My work is an exploration of metaphor pertaining to process, material, structure, and information within the frame of relationships. I use different methodologies depending on the situation and level of clarity necessary to explain or define these parameters. My work is based on the relationships we have with each other and how that affects the natural environment. Each project involves a wide range of techniques and ideas, which continue to change as my practice evolves.

I seek to make a connection between things taken or used without understanding the full range of that action. This is a problem I witness in the context of relationships: making decisions based on isolated need or want vs. collective and/or connected need. Since the way I process the information doesn’t translate directly, abstraction becomes a part of the process.
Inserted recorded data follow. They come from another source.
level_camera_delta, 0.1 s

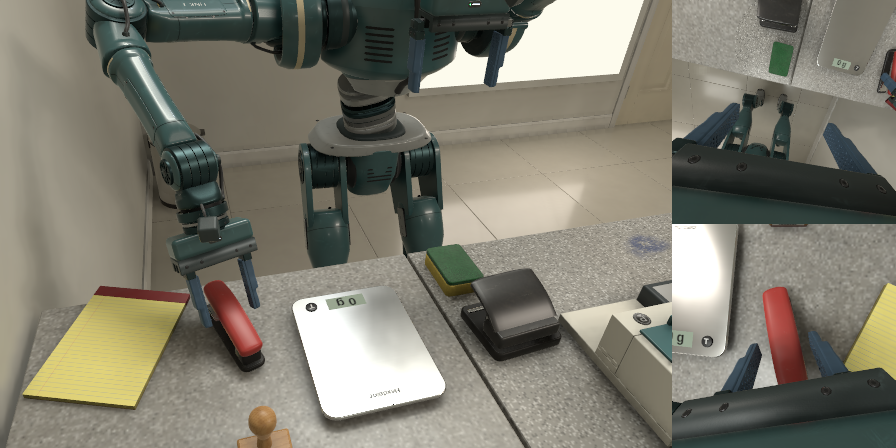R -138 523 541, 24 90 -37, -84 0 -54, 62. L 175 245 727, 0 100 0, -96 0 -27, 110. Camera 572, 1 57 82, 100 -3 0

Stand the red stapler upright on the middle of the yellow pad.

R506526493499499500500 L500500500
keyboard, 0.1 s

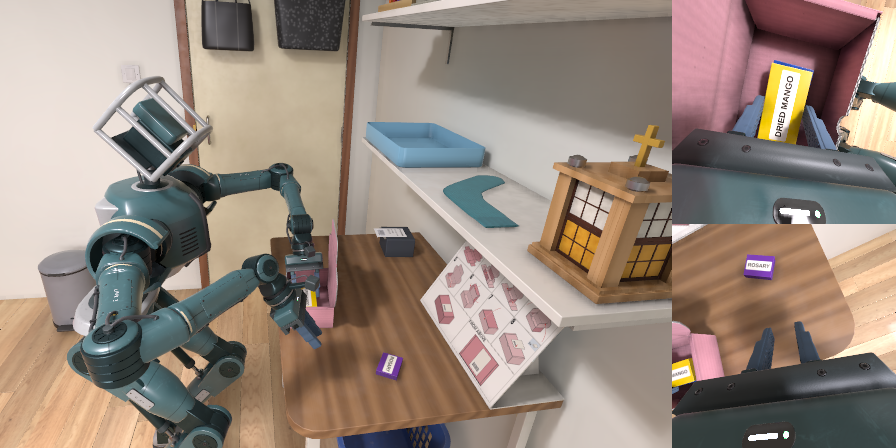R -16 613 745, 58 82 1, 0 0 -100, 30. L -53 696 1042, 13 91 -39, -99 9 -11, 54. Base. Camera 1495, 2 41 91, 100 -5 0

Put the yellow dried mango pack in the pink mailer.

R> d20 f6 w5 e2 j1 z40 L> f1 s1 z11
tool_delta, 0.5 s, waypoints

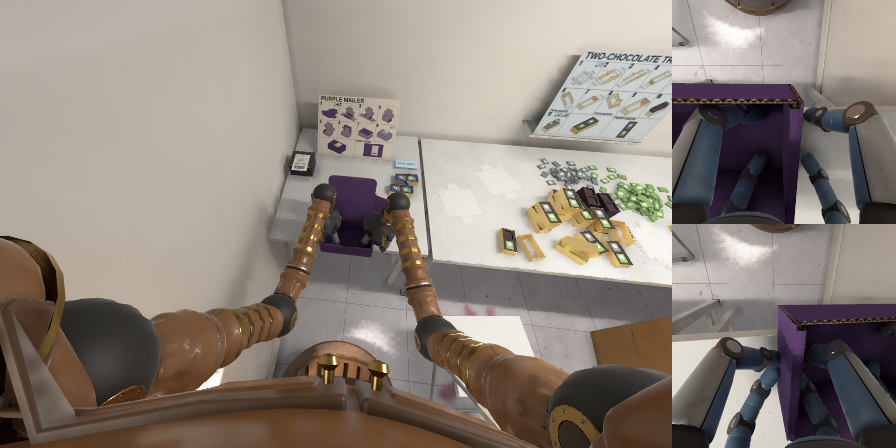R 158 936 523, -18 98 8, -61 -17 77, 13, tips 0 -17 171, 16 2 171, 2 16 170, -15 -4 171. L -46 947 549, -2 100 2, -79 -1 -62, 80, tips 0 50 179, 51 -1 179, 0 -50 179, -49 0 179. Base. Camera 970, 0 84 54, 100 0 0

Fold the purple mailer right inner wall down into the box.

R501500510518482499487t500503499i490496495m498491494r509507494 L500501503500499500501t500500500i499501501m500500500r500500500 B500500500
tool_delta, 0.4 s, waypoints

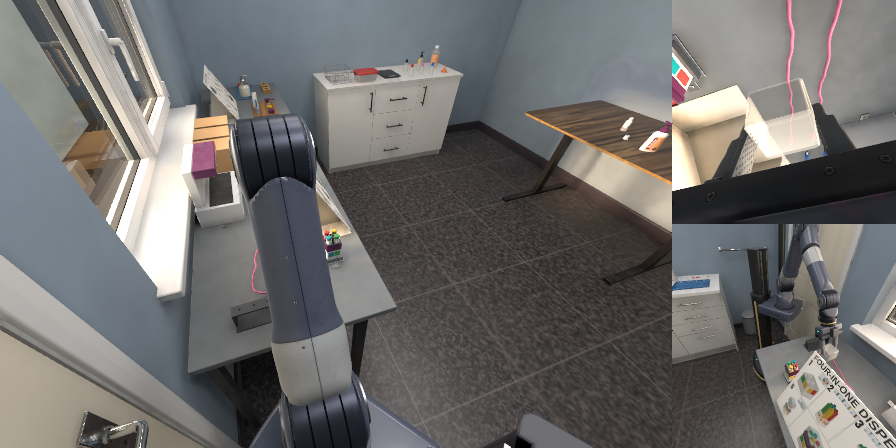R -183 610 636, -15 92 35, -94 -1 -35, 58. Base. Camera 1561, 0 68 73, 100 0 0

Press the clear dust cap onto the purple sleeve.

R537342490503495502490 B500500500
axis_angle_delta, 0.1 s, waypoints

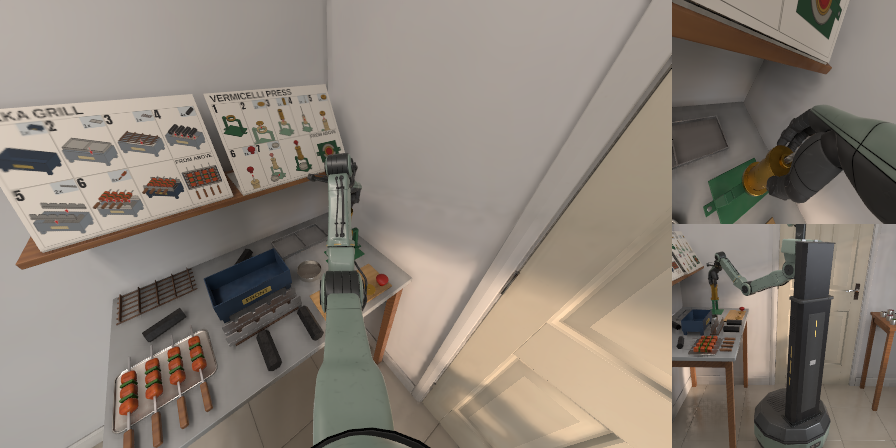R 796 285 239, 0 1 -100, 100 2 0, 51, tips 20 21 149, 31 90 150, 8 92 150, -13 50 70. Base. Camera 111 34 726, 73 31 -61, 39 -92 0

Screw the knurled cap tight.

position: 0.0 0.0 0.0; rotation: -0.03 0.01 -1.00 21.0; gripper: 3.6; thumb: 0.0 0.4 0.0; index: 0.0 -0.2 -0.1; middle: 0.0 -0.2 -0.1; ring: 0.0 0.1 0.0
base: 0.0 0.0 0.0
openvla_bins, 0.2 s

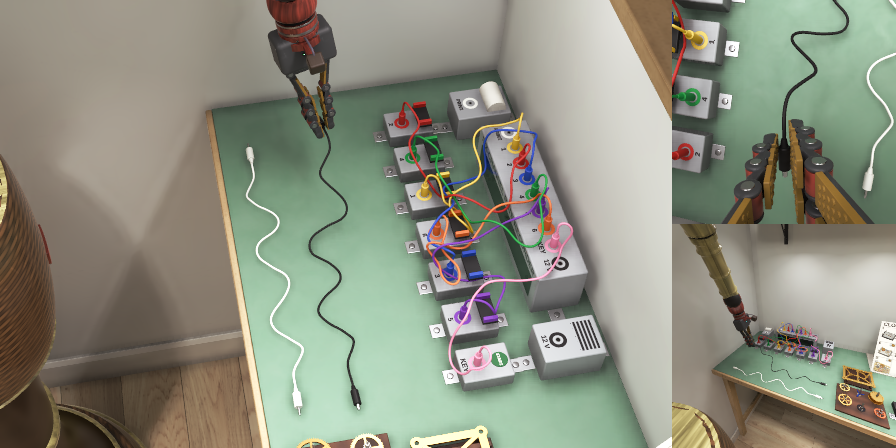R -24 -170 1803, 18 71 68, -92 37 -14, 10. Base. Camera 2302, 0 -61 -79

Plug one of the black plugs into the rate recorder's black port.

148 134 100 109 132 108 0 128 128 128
Another artist said the following about my work: “Usually I think of code as a way of making sense of something, but you are using code to abstract the data.” Steven Frost

With the weather pattern weavings, The Warmth of Your Embrace and Short Term, Long Term, Relationships, it is important for me to show the details within the larger picture and how we as people comprehend that information. The weather data is collected using a custom computer program that captures data only when I decide to collect it. To me, it looks like a beautiful arrangement of the referenced action taking place over most of the United States. The program assesses the content within a predetermined context. Wind direction, temperature, dew point and humidity form questions for the program to gather and translate. I then integrate my own knowledge by reading and interpreting the resulting data. I set up one code for the hand and another for the loom, then I translate the loom code into a script that allows me to more easily dress the loom. When I’m weaving, I follow shapes and spaces from the original drawings to create disruptions in the logic of the weaving process. I choose not to fix anything correctly; instead, I highlight the disruptions and continue on until the end. When the weavings are shown together, they highlight the struggle of an ever-changing process relative to the strength of the whole system within that environment. The viewer is able to step back and see the bigger picture. The view changes depending on where you move, where you look, what you are aware of, and what you see.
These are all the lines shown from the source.